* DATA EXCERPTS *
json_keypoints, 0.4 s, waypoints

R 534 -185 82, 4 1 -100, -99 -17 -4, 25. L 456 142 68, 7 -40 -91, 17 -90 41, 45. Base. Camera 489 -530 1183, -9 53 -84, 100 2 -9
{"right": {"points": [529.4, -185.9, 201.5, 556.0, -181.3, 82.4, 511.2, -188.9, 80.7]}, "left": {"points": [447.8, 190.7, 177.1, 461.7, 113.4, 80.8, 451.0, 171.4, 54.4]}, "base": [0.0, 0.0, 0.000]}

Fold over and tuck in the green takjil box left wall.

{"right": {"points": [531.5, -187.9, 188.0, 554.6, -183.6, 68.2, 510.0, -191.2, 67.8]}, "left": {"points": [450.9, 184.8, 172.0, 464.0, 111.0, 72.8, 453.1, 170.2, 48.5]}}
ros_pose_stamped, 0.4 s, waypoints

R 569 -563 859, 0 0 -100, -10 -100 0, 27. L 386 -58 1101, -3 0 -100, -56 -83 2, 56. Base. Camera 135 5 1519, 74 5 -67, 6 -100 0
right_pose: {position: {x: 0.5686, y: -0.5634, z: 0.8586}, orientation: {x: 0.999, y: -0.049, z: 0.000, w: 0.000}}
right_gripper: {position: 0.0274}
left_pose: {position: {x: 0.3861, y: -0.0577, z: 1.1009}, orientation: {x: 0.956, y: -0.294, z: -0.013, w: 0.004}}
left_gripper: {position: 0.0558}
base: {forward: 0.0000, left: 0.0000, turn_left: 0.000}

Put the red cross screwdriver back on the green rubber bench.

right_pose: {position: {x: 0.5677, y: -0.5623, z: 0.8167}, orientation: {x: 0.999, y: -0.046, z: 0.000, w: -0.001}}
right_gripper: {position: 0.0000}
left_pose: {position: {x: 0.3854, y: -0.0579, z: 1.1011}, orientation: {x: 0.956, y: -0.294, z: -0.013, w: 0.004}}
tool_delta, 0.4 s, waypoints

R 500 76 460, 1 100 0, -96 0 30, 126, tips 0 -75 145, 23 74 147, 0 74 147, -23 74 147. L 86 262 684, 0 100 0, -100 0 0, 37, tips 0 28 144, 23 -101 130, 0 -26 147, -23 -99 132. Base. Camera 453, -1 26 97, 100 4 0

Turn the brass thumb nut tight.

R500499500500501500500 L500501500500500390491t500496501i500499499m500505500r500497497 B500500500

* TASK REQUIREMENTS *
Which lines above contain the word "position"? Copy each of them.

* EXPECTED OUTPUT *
right_pose: {position: {x: 0.5686, y: -0.5634, z: 0.8586}, orientation: {x: 0.999, y: -0.049, z: 0.000, w: 0.000}}
right_gripper: {position: 0.0274}
left_pose: {position: {x: 0.3861, y: -0.0577, z: 1.1009}, orientation: {x: 0.956, y: -0.294, z: -0.013, w: 0.004}}
left_gripper: {position: 0.0558}
right_pose: {position: {x: 0.5677, y: -0.5623, z: 0.8167}, orientation: {x: 0.999, y: -0.046, z: 0.000, w: -0.001}}
right_gripper: {position: 0.0000}
left_pose: {position: {x: 0.3854, y: -0.0579, z: 1.1011}, orientation: {x: 0.956, y: -0.294, z: -0.013, w: 0.004}}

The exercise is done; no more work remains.